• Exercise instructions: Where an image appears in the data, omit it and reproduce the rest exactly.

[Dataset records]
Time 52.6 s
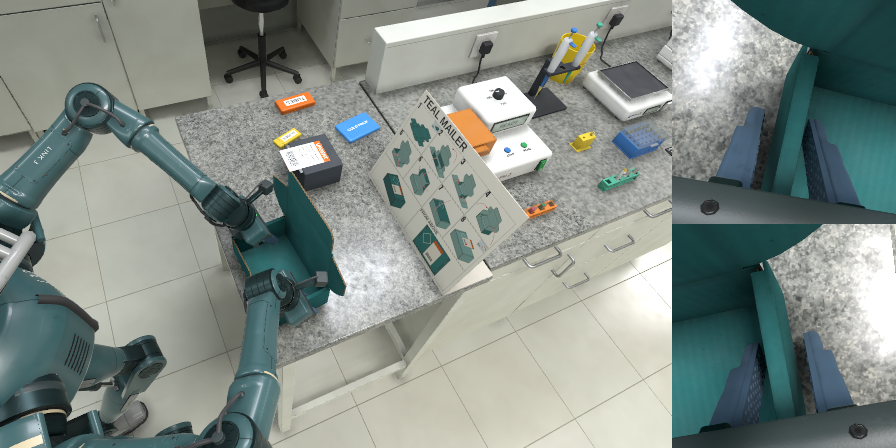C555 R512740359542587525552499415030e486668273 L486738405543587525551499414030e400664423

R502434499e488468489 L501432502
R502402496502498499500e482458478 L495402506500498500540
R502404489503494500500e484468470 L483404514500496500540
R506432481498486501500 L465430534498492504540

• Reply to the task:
Time 52.6 s
C555 R512740359542587525552499415030e486668273 L486738405543587525551499414030e400664423

R502434499e488468489 L501432502
R502402496502498499500e482458478 L495402506500498500540
R502404489503494500500e484468470 L483404514500496500540
R506432481498486501500 L465430534498492504540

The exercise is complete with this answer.